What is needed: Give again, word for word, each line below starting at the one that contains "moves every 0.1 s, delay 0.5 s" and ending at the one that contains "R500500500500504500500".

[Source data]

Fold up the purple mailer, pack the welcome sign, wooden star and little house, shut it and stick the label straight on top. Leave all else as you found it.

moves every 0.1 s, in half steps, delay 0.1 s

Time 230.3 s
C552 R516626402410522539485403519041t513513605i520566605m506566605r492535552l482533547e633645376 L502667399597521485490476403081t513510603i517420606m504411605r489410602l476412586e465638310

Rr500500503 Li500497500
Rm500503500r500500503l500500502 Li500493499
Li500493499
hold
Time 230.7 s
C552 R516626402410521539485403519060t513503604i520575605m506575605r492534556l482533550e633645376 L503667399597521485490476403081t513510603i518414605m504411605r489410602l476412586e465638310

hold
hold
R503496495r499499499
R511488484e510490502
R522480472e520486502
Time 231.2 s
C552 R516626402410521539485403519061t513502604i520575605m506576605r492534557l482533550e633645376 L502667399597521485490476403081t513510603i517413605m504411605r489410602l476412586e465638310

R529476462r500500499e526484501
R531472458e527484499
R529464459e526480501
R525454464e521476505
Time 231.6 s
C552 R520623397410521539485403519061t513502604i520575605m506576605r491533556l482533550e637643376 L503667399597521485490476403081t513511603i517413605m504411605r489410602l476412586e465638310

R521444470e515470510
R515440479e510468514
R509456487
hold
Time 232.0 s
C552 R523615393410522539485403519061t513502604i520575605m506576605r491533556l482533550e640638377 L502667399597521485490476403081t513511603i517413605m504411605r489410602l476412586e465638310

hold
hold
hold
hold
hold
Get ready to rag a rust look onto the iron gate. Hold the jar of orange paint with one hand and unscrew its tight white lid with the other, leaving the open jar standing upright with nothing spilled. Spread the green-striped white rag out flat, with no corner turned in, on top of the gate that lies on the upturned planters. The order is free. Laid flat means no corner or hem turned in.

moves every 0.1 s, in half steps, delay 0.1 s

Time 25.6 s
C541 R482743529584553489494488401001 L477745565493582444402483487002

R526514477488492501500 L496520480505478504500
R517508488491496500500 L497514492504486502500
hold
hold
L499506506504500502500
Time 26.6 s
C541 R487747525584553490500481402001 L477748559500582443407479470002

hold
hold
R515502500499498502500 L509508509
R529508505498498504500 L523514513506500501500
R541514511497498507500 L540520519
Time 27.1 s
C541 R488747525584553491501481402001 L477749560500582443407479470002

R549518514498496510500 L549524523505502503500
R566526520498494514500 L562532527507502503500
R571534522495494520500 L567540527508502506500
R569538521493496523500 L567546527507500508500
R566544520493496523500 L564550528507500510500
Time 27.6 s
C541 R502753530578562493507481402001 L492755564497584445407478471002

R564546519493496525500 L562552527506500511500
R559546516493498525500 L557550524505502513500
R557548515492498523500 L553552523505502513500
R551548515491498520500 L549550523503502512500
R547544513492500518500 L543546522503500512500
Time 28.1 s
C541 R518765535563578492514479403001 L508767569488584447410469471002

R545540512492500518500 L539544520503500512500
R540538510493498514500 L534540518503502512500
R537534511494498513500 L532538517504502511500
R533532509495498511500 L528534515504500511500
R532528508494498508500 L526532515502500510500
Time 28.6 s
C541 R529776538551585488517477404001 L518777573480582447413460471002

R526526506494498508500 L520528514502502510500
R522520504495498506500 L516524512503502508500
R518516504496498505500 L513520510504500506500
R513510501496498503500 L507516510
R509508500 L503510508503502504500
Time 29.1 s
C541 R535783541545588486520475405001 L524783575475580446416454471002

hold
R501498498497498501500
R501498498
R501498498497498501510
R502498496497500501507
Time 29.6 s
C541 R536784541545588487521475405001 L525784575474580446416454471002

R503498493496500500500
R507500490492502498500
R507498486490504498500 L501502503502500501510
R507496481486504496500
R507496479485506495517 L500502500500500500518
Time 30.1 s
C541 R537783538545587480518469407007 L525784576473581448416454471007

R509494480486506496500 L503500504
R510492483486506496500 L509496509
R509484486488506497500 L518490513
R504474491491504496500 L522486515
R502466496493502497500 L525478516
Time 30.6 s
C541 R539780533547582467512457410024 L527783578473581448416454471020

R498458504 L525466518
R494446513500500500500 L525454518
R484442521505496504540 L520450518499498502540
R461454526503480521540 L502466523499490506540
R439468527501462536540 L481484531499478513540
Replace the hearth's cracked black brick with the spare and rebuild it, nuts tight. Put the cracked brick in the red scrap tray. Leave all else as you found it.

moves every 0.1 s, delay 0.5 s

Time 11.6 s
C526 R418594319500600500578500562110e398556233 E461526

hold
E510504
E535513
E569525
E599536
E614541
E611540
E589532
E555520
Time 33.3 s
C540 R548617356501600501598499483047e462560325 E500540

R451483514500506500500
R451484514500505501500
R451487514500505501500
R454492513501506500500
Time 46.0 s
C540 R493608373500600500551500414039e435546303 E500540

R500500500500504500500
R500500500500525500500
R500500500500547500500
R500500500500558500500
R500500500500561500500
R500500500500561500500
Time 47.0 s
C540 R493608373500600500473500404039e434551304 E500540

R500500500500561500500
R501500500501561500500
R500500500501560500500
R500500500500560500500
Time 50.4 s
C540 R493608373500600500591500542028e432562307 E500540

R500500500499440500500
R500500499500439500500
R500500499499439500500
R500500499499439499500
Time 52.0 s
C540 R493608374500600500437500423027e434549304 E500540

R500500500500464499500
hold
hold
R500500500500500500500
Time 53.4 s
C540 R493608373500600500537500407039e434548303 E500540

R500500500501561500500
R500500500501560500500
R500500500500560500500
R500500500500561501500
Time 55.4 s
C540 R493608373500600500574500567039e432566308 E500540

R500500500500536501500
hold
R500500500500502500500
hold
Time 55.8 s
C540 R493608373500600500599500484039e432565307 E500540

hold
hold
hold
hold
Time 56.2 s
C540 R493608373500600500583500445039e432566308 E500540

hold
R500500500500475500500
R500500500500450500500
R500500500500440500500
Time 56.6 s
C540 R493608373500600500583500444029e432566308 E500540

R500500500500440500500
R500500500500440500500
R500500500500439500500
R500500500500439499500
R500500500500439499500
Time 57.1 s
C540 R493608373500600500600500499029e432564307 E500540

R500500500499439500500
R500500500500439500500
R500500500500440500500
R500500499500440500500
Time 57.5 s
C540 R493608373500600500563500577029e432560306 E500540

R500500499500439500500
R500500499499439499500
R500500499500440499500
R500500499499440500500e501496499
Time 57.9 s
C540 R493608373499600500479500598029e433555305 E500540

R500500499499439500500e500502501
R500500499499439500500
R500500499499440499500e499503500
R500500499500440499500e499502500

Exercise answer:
moves every 0.1 s, delay 0.5 s

Time 11.6 s
C526 R418594319500600500578500562110e398556233 E461526

hold
E510504
E535513
E569525
E599536
E614541
E611540
E589532
E555520
Time 33.3 s
C540 R548617356501600501598499483047e462560325 E500540

R451483514500506500500
R451484514500505501500
R451487514500505501500
R454492513501506500500
Time 46.0 s
C540 R493608373500600500551500414039e435546303 E500540

R500500500500504500500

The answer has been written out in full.